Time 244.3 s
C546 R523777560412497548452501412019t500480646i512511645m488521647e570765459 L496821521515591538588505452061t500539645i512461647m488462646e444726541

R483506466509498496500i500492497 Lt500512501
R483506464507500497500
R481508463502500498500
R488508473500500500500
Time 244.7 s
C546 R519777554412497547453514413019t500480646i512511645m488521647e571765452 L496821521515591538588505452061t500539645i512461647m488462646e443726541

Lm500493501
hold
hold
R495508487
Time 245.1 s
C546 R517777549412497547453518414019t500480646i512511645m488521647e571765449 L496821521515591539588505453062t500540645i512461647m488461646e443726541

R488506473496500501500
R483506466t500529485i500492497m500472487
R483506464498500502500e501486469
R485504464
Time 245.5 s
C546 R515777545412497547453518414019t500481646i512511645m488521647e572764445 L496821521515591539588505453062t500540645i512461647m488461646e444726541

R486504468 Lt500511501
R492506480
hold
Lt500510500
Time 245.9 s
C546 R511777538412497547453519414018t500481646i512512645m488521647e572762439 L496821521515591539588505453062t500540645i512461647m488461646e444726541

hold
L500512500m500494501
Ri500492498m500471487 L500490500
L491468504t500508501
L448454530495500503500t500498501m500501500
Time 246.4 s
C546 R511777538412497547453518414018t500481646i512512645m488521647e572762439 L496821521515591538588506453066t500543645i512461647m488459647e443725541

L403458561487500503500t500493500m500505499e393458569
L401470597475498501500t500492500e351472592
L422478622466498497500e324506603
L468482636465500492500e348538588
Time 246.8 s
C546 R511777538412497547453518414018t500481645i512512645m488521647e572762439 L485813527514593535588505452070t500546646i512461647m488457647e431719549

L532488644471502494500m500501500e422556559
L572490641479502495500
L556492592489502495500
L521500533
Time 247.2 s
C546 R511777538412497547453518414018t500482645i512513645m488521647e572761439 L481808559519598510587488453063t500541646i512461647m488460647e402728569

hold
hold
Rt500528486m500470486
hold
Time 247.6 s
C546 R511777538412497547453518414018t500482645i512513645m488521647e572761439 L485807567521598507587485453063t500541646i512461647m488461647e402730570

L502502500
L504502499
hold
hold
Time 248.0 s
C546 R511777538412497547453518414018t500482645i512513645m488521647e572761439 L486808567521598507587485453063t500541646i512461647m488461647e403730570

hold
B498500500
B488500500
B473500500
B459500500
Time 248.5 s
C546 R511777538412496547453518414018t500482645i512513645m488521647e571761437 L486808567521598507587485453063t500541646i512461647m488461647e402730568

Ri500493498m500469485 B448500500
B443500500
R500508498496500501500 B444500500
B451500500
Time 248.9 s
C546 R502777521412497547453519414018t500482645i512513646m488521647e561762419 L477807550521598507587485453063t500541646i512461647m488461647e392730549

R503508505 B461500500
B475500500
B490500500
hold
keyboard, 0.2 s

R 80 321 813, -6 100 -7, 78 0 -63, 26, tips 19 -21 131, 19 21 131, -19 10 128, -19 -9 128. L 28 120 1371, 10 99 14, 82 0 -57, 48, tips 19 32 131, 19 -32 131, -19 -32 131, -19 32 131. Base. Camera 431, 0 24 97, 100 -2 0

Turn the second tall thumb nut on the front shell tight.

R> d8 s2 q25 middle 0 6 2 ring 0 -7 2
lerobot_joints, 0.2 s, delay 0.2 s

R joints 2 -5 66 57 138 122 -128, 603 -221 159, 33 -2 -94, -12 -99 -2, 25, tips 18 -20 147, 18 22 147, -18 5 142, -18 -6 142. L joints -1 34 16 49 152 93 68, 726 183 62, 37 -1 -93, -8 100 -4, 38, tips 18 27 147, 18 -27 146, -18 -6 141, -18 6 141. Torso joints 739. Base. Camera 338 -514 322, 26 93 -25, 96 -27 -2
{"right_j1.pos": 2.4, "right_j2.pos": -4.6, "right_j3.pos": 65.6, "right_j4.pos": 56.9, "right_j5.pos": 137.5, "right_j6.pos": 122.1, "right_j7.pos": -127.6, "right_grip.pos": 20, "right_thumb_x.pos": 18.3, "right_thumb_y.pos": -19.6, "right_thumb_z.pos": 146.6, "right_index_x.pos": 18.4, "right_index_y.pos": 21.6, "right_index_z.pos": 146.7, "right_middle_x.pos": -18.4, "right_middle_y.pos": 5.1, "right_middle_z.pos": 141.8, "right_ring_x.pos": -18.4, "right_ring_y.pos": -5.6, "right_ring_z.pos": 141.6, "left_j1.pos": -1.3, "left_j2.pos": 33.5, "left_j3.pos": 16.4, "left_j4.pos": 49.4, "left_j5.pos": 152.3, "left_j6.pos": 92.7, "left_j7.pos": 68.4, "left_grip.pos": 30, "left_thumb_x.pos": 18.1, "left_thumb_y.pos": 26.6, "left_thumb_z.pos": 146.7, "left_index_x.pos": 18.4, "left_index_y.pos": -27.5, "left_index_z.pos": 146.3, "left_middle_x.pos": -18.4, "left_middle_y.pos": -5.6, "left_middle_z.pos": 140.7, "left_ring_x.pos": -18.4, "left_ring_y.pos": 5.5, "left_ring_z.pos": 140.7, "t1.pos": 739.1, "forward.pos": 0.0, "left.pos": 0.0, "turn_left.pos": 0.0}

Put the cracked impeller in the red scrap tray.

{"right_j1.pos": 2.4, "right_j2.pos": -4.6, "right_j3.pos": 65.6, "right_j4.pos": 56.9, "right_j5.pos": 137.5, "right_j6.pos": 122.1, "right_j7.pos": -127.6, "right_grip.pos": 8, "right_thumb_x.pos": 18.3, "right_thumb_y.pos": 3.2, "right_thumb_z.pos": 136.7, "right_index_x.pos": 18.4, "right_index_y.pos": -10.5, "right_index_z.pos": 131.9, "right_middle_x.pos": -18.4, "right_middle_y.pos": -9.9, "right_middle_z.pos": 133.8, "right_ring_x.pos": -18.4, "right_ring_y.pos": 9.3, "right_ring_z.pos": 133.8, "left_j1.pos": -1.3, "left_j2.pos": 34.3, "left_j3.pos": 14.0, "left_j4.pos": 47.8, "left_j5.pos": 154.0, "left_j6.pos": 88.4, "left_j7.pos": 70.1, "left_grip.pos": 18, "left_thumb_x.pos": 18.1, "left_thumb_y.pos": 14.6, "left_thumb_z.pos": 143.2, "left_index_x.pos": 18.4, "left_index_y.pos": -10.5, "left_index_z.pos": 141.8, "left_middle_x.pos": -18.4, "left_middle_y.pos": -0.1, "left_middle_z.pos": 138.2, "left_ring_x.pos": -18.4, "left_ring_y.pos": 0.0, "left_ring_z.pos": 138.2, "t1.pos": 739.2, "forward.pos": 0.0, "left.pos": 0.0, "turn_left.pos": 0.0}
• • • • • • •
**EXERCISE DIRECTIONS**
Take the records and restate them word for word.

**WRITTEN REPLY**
Time 244.3 s
C546 R523777560412497548452501412019t500480646i512511645m488521647e570765459 L496821521515591538588505452061t500539645i512461647m488462646e444726541

R483506466509498496500i500492497 Lt500512501
R483506464507500497500
R481508463502500498500
R488508473500500500500
Time 244.7 s
C546 R519777554412497547453514413019t500480646i512511645m488521647e571765452 L496821521515591538588505452061t500539645i512461647m488462646e443726541

Lm500493501
hold
hold
R495508487
Time 245.1 s
C546 R517777549412497547453518414019t500480646i512511645m488521647e571765449 L496821521515591539588505453062t500540645i512461647m488461646e443726541

R488506473496500501500
R483506466t500529485i500492497m500472487
R483506464498500502500e501486469
R485504464
Time 245.5 s
C546 R515777545412497547453518414019t500481646i512511645m488521647e572764445 L496821521515591539588505453062t500540645i512461647m488461646e444726541

R486504468 Lt500511501
R492506480
hold
Lt500510500
Time 245.9 s
C546 R511777538412497547453519414018t500481646i512512645m488521647e572762439 L496821521515591539588505453062t500540645i512461647m488461646e444726541

hold
L500512500m500494501
Ri500492498m500471487 L500490500
L491468504t500508501
L448454530495500503500t500498501m500501500
Time 246.4 s
C546 R511777538412497547453518414018t500481646i512512645m488521647e572762439 L496821521515591538588506453066t500543645i512461647m488459647e443725541

L403458561487500503500t500493500m500505499e393458569
L401470597475498501500t500492500e351472592
L422478622466498497500e324506603
L468482636465500492500e348538588
Time 246.8 s
C546 R511777538412497547453518414018t500481645i512512645m488521647e572762439 L485813527514593535588505452070t500546646i512461647m488457647e431719549

L532488644471502494500m500501500e422556559
L572490641479502495500
L556492592489502495500
L521500533
Time 247.2 s
C546 R511777538412497547453518414018t500482645i512513645m488521647e572761439 L481808559519598510587488453063t500541646i512461647m488460647e402728569

hold
hold
Rt500528486m500470486
hold
Time 247.6 s
C546 R511777538412497547453518414018t500482645i512513645m488521647e572761439 L485807567521598507587485453063t500541646i512461647m488461647e402730570

L502502500
L504502499
hold
hold
Time 248.0 s
C546 R511777538412497547453518414018t500482645i512513645m488521647e572761439 L486808567521598507587485453063t500541646i512461647m488461647e403730570

hold
B498500500
B488500500
B473500500
B459500500
Time 248.5 s
C546 R511777538412496547453518414018t500482645i512513645m488521647e571761437 L486808567521598507587485453063t500541646i512461647m488461647e402730568

Ri500493498m500469485 B448500500
B443500500
R500508498496500501500 B444500500
B451500500
Time 248.9 s
C546 R502777521412497547453519414018t500482645i512513646m488521647e561762419 L477807550521598507587485453063t500541646i512461647m488461647e392730549

R503508505 B461500500
B475500500
B490500500
hold
keyboard, 0.2 s

R 80 321 813, -6 100 -7, 78 0 -63, 26, tips 19 -21 131, 19 21 131, -19 10 128, -19 -9 128. L 28 120 1371, 10 99 14, 82 0 -57, 48, tips 19 32 131, 19 -32 131, -19 -32 131, -19 32 131. Base. Camera 431, 0 24 97, 100 -2 0

Turn the second tall thumb nut on the front shell tight.

R> d8 s2 q25 middle 0 6 2 ring 0 -7 2
lerobot_joints, 0.2 s, delay 0.2 s

R joints 2 -5 66 57 138 122 -128, 603 -221 159, 33 -2 -94, -12 -99 -2, 25, tips 18 -20 147, 18 22 147, -18 5 142, -18 -6 142. L joints -1 34 16 49 152 93 68, 726 183 62, 37 -1 -93, -8 100 -4, 38, tips 18 27 147, 18 -27 146, -18 -6 141, -18 6 141. Torso joints 739. Base. Camera 338 -514 322, 26 93 -25, 96 -27 -2
{"right_j1.pos": 2.4, "right_j2.pos": -4.6, "right_j3.pos": 65.6, "right_j4.pos": 56.9, "right_j5.pos": 137.5, "right_j6.pos": 122.1, "right_j7.pos": -127.6, "right_grip.pos": 20, "right_thumb_x.pos": 18.3, "right_thumb_y.pos": -19.6, "right_thumb_z.pos": 146.6, "right_index_x.pos": 18.4, "right_index_y.pos": 21.6, "right_index_z.pos": 146.7, "right_middle_x.pos": -18.4, "right_middle_y.pos": 5.1, "right_middle_z.pos": 141.8, "right_ring_x.pos": -18.4, "right_ring_y.pos": -5.6, "right_ring_z.pos": 141.6, "left_j1.pos": -1.3, "left_j2.pos": 33.5, "left_j3.pos": 16.4, "left_j4.pos": 49.4, "left_j5.pos": 152.3, "left_j6.pos": 92.7, "left_j7.pos": 68.4, "left_grip.pos": 30, "left_thumb_x.pos": 18.1, "left_thumb_y.pos": 26.6, "left_thumb_z.pos": 146.7, "left_index_x.pos": 18.4, "left_index_y.pos": -27.5, "left_index_z.pos": 146.3, "left_middle_x.pos": -18.4, "left_middle_y.pos": -5.6, "left_middle_z.pos": 140.7, "left_ring_x.pos": -18.4, "left_ring_y.pos": 5.5, "left_ring_z.pos": 140.7, "t1.pos": 739.1, "forward.pos": 0.0, "left.pos": 0.0, "turn_left.pos": 0.0}

Put the cracked impeller in the red scrap tray.

{"right_j1.pos": 2.4, "right_j2.pos": -4.6, "right_j3.pos": 65.6, "right_j4.pos": 56.9, "right_j5.pos": 137.5, "right_j6.pos": 122.1, "right_j7.pos": -127.6, "right_grip.pos": 8, "right_thumb_x.pos": 18.3, "right_thumb_y.pos": 3.2, "right_thumb_z.pos": 136.7, "right_index_x.pos": 18.4, "right_index_y.pos": -10.5, "right_index_z.pos": 131.9, "right_middle_x.pos": -18.4, "right_middle_y.pos": -9.9, "right_middle_z.pos": 133.8, "right_ring_x.pos": -18.4, "right_ring_y.pos": 9.3, "right_ring_z.pos": 133.8, "left_j1.pos": -1.3, "left_j2.pos": 34.3, "left_j3.pos": 14.0, "left_j4.pos": 47.8, "left_j5.pos": 154.0, "left_j6.pos": 88.4, "left_j7.pos": 70.1, "left_grip.pos": 18, "left_thumb_x.pos": 18.1, "left_thumb_y.pos": 14.6, "left_thumb_z.pos": 143.2, "left_index_x.pos": 18.4, "left_index_y.pos": -10.5, "left_index_z.pos": 141.8, "left_middle_x.pos": -18.4, "left_middle_y.pos": -0.1, "left_middle_z.pos": 138.2, "left_ring_x.pos": -18.4, "left_ring_y.pos": 0.0, "left_ring_z.pos": 138.2, "t1.pos": 739.2, "forward.pos": 0.0, "left.pos": 0.0, "turn_left.pos": 0.0}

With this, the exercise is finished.